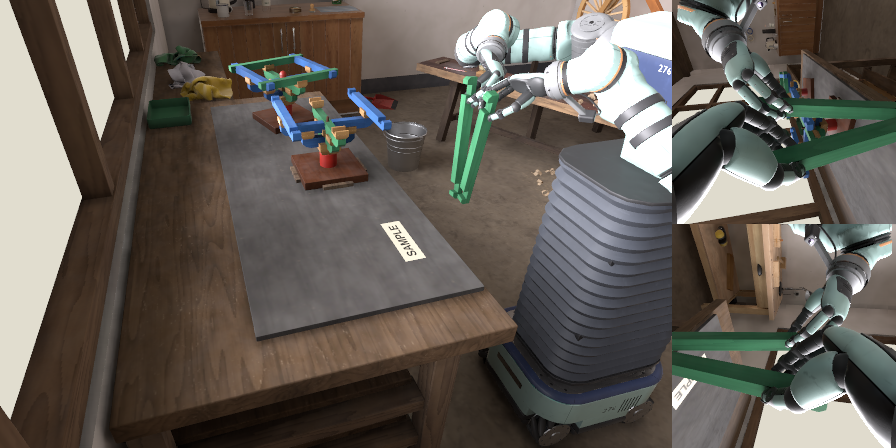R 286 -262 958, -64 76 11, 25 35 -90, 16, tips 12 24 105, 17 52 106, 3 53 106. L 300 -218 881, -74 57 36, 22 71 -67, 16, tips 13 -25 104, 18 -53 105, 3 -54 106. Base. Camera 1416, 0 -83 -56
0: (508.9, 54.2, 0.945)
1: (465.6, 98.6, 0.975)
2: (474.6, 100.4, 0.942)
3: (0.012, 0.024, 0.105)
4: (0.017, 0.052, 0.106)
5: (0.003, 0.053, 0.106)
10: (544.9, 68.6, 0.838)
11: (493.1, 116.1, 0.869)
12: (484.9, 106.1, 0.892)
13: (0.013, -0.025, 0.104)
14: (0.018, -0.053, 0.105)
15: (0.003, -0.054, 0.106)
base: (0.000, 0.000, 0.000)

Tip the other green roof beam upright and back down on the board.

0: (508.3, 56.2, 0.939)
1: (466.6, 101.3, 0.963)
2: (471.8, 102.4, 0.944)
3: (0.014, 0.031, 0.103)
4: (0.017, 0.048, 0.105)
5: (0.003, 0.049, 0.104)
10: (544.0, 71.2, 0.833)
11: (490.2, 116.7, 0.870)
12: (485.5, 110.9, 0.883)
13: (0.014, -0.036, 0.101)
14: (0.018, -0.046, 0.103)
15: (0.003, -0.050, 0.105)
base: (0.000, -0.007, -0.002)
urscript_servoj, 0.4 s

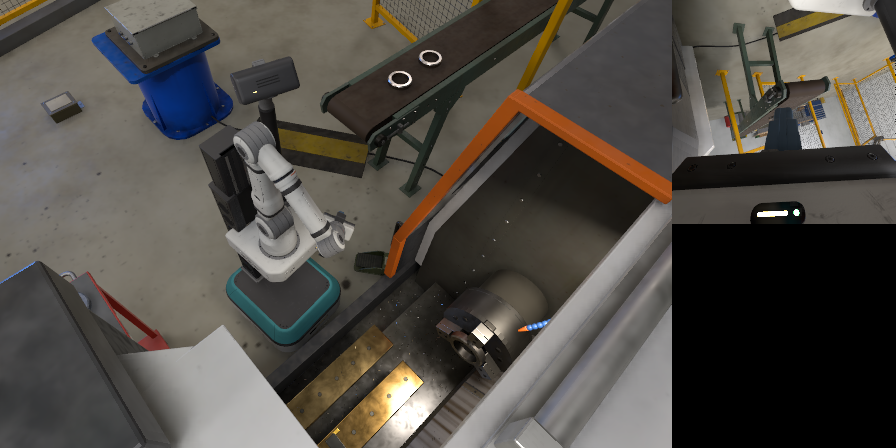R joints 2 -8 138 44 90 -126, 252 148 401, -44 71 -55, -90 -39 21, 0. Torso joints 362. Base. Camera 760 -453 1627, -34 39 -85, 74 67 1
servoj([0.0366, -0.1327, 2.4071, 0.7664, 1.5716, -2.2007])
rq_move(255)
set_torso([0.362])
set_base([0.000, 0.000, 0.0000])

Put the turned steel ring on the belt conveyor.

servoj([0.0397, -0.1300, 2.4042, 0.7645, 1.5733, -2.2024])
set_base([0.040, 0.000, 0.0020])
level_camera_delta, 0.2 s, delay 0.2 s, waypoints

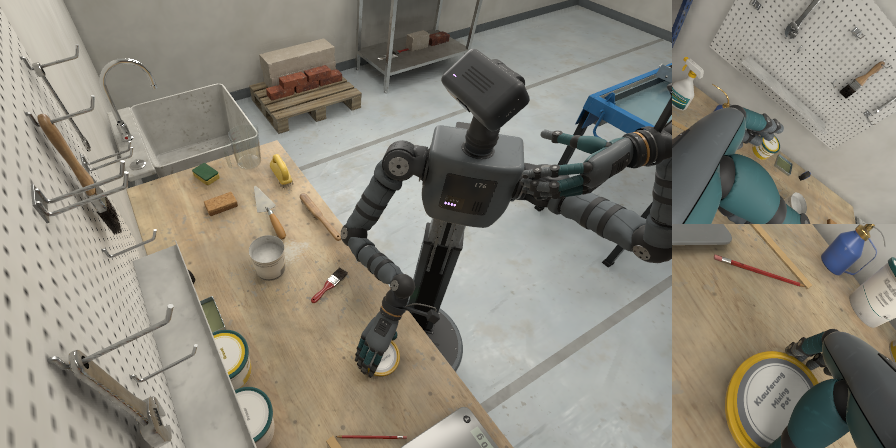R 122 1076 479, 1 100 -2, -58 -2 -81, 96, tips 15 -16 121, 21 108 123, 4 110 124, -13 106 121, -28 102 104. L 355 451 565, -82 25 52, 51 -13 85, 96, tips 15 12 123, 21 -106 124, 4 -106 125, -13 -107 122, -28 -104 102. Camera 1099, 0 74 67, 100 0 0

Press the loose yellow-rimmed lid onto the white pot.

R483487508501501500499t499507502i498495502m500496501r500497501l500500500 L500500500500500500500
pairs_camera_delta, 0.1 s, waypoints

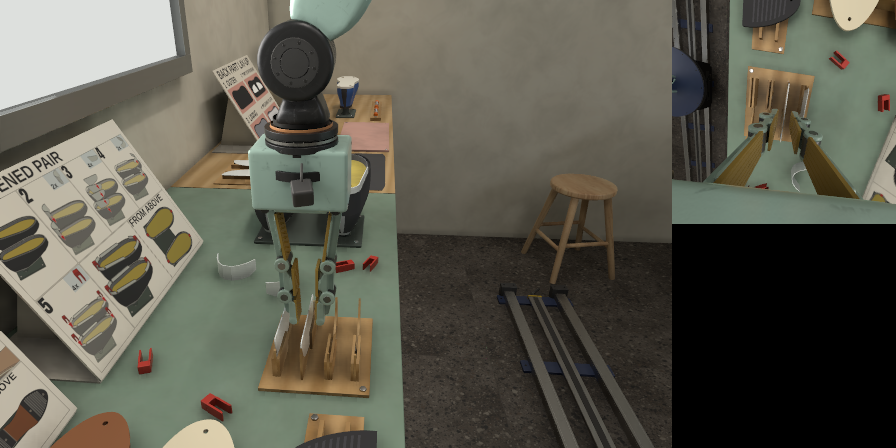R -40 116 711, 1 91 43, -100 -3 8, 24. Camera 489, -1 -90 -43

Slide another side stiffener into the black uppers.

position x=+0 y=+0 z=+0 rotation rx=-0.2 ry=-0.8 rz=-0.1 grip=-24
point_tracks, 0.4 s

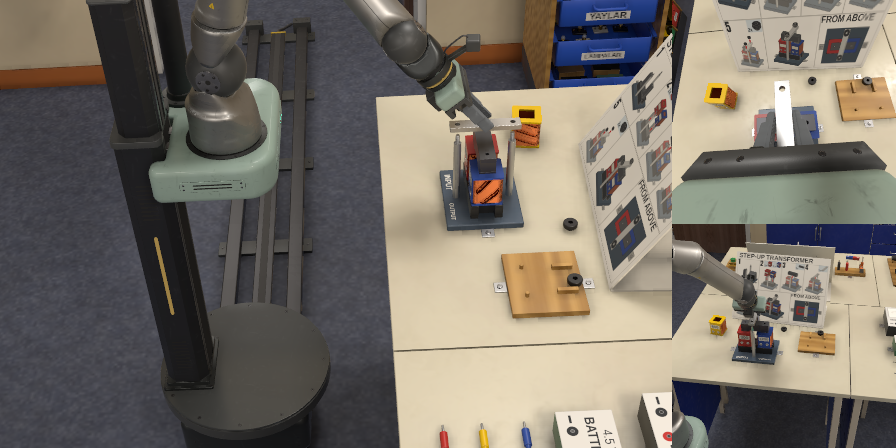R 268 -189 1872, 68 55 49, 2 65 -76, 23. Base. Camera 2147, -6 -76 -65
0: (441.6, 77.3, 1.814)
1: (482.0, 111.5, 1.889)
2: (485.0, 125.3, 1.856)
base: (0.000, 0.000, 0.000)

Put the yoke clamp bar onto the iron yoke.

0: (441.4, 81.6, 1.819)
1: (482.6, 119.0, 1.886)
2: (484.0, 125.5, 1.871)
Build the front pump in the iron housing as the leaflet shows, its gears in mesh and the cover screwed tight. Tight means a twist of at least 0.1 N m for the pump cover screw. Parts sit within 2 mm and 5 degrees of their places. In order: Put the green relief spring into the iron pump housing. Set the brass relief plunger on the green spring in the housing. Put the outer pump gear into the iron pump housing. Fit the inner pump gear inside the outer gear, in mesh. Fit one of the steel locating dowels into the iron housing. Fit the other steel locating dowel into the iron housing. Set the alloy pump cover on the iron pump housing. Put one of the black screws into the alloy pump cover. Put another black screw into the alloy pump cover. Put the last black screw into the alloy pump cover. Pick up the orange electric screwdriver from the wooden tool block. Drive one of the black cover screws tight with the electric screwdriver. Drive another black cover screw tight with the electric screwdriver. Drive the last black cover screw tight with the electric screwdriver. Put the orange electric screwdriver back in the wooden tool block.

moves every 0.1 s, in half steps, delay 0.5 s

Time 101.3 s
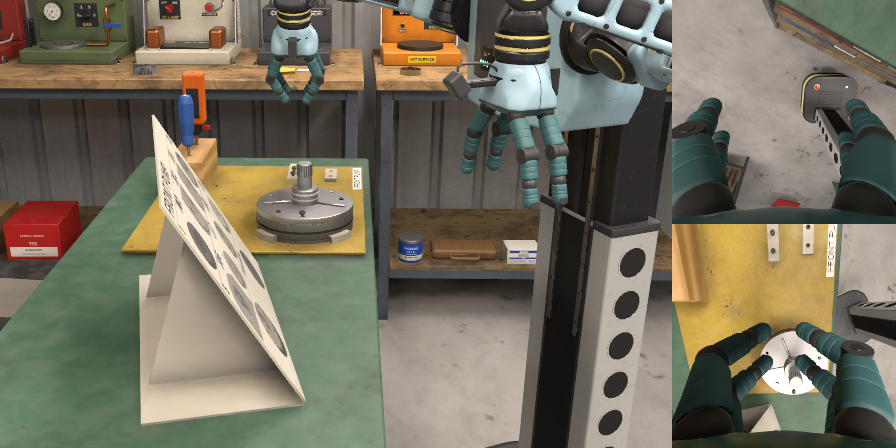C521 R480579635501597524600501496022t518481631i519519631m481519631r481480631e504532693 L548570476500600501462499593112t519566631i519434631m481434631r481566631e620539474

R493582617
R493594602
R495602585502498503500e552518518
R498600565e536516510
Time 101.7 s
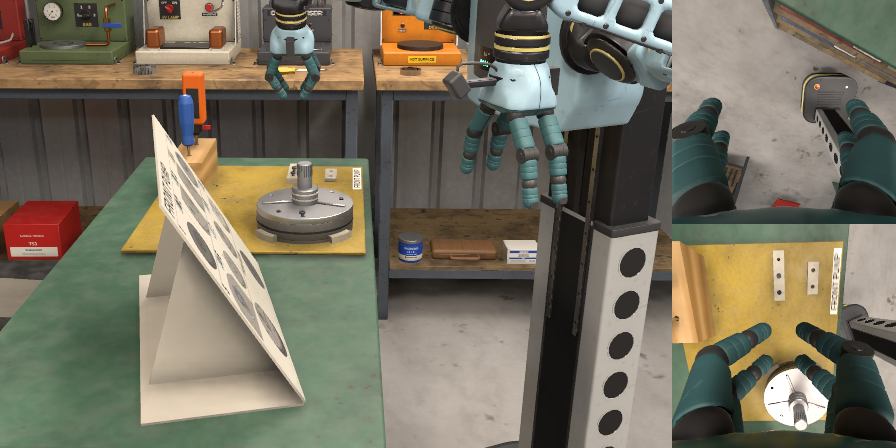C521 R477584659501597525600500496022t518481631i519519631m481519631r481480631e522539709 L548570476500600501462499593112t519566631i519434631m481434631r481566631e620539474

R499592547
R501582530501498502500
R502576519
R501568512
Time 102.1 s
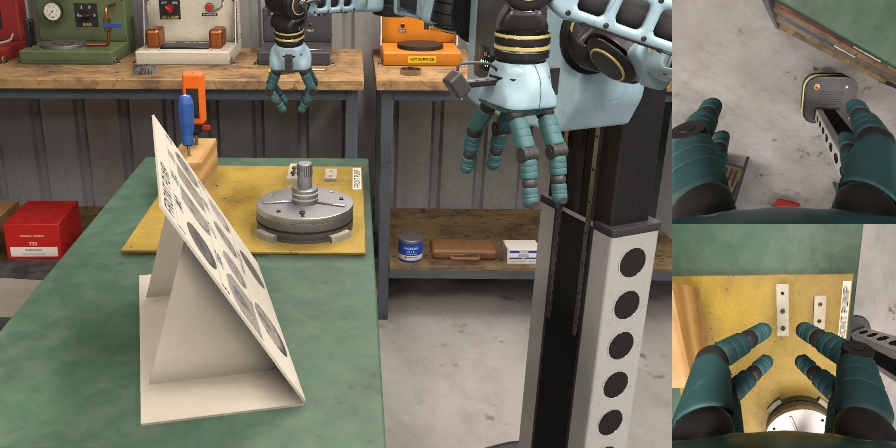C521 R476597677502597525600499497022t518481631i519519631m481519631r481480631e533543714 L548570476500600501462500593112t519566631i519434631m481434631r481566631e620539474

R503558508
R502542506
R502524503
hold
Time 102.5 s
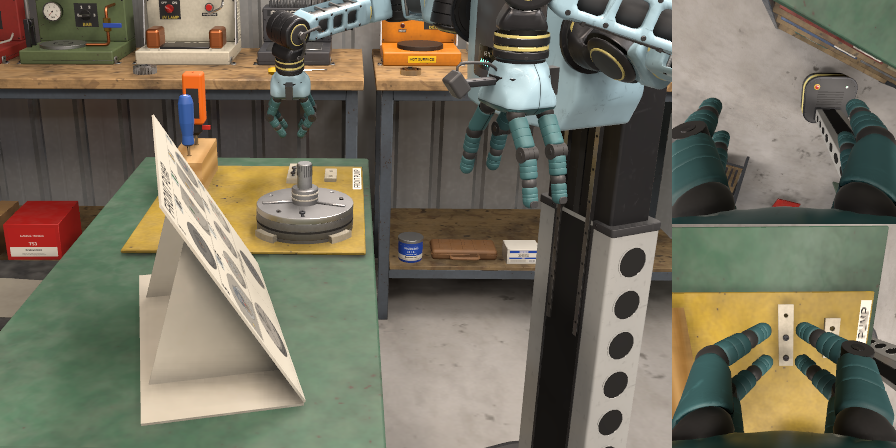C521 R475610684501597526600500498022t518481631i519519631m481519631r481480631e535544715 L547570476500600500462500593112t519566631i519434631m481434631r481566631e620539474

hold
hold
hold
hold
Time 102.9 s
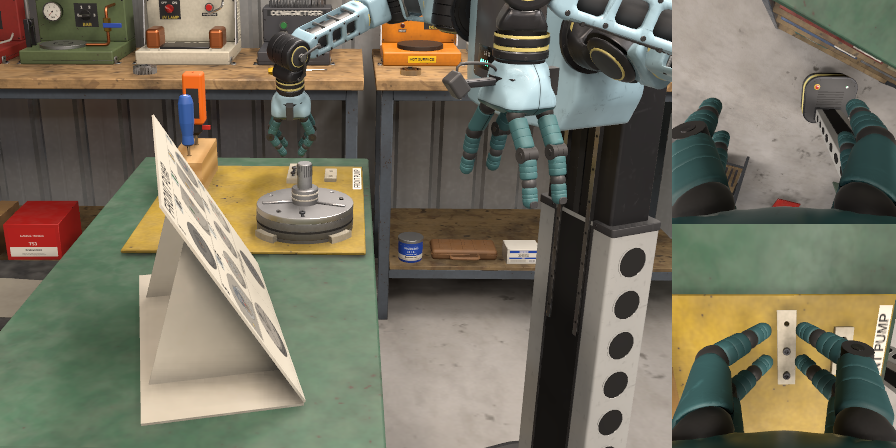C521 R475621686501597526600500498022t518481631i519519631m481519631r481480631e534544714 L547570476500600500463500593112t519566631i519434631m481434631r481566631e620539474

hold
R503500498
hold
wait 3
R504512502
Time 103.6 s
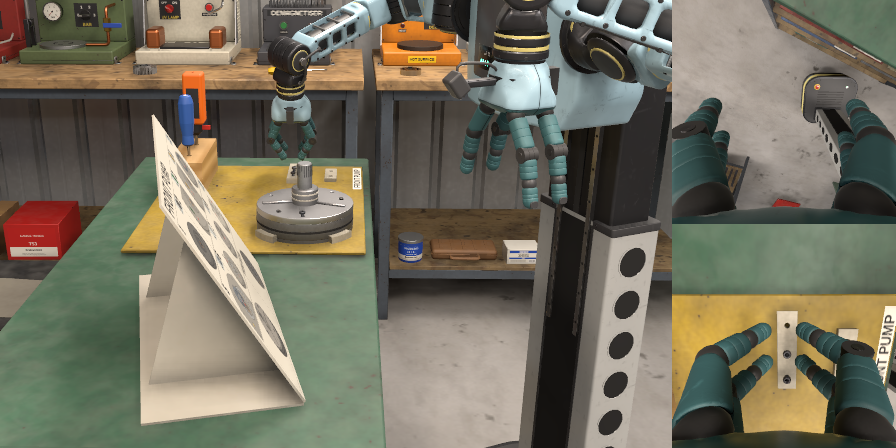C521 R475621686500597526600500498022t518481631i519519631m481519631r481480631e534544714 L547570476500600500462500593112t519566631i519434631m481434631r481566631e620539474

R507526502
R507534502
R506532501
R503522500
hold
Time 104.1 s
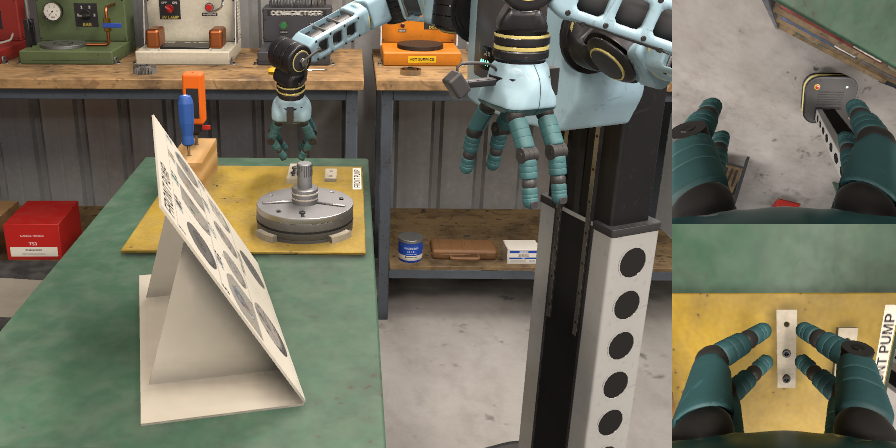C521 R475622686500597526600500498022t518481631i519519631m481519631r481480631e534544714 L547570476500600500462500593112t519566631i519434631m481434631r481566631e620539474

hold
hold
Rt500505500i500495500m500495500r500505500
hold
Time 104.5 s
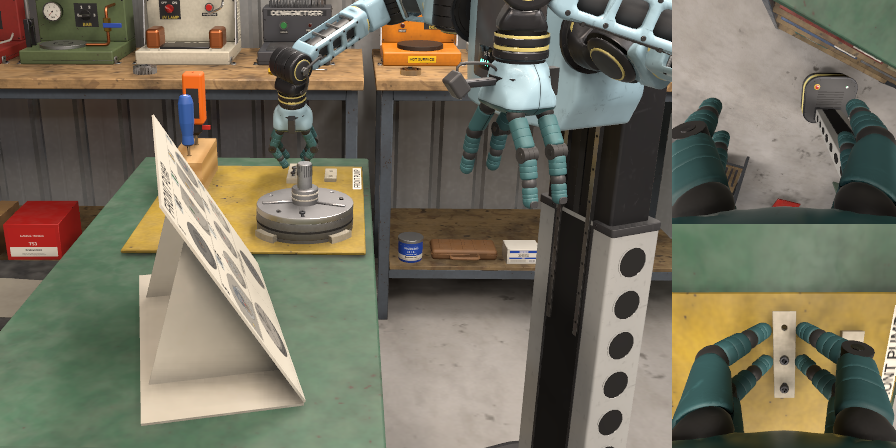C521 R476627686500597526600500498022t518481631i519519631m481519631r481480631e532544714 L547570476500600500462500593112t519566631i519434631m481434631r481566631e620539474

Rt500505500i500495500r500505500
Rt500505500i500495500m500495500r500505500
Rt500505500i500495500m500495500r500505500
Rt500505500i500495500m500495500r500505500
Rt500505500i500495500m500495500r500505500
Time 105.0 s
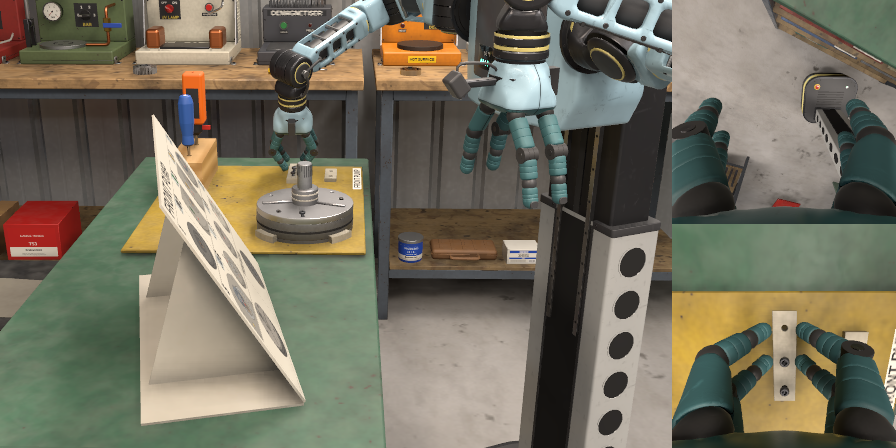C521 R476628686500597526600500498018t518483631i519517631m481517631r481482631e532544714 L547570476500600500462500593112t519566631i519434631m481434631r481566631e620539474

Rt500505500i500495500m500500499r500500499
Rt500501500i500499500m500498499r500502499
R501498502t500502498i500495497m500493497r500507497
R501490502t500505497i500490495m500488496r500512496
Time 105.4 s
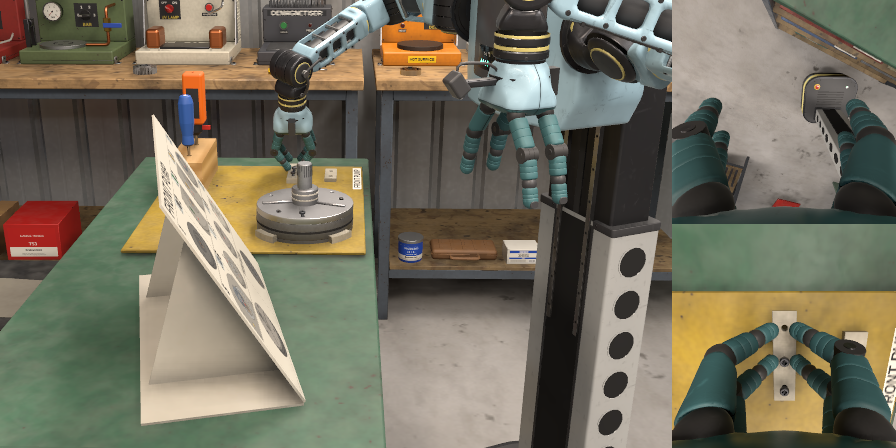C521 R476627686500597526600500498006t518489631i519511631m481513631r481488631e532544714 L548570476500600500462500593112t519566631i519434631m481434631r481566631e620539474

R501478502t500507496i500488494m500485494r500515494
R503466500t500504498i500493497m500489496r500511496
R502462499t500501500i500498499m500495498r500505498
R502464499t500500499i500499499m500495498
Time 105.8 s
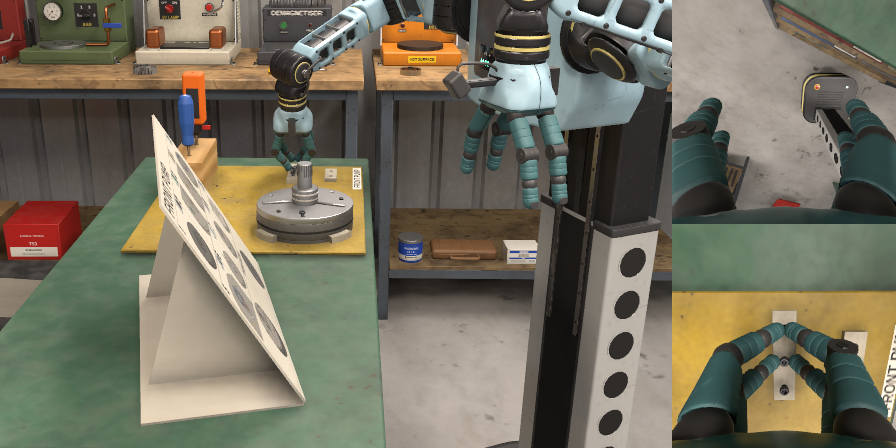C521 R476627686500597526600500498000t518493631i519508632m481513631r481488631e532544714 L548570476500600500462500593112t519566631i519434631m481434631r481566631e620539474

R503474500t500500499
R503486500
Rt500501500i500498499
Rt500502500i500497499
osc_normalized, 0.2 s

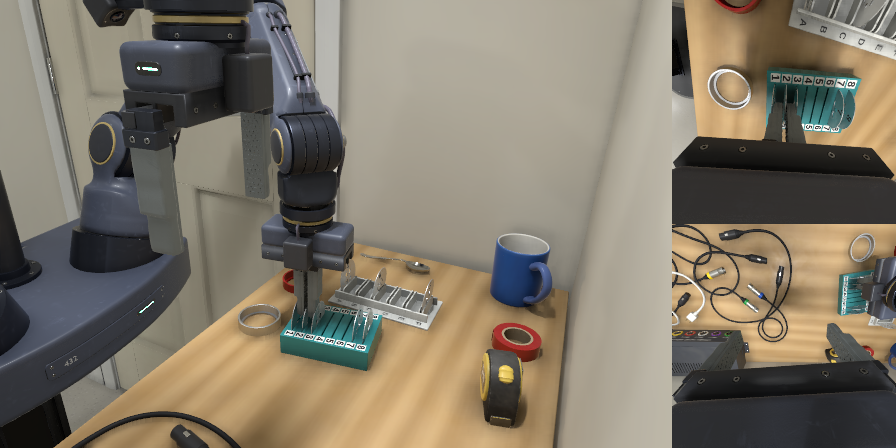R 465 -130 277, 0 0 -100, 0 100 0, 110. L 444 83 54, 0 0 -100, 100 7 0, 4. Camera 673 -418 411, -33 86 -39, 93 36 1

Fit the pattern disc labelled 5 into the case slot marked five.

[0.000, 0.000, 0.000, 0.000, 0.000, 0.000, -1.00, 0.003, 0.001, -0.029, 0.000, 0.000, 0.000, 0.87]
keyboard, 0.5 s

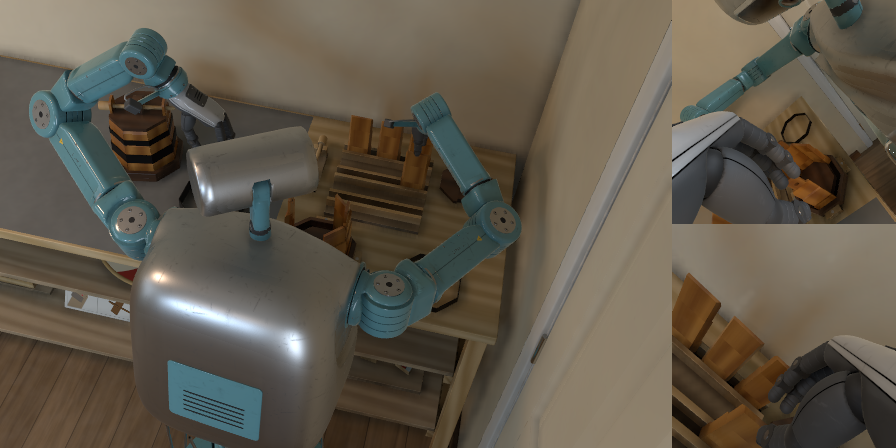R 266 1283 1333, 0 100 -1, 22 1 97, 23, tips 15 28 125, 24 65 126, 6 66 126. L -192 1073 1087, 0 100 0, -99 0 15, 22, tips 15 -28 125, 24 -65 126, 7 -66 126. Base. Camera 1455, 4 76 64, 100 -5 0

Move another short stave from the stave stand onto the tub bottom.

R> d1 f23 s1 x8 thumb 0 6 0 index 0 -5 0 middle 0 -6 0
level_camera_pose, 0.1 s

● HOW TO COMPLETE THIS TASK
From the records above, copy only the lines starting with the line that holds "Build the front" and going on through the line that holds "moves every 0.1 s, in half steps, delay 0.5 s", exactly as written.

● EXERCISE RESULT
Build the front pump in the iron housing as the leaflet shows, its gears in mesh and the cover screwed tight. Tight means a twist of at least 0.1 N m for the pump cover screw. Parts sit within 2 mm and 5 degrees of their places. In order: Put the green relief spring into the iron pump housing. Set the brass relief plunger on the green spring in the housing. Put the outer pump gear into the iron pump housing. Fit the inner pump gear inside the outer gear, in mesh. Fit one of the steel locating dowels into the iron housing. Fit the other steel locating dowel into the iron housing. Set the alloy pump cover on the iron pump housing. Put one of the black screws into the alloy pump cover. Put another black screw into the alloy pump cover. Put the last black screw into the alloy pump cover. Pick up the orange electric screwdriver from the wooden tool block. Drive one of the black cover screws tight with the electric screwdriver. Drive another black cover screw tight with the electric screwdriver. Drive the last black cover screw tight with the electric screwdriver. Put the orange electric screwdriver back in the wooden tool block.

moves every 0.1 s, in half steps, delay 0.5 s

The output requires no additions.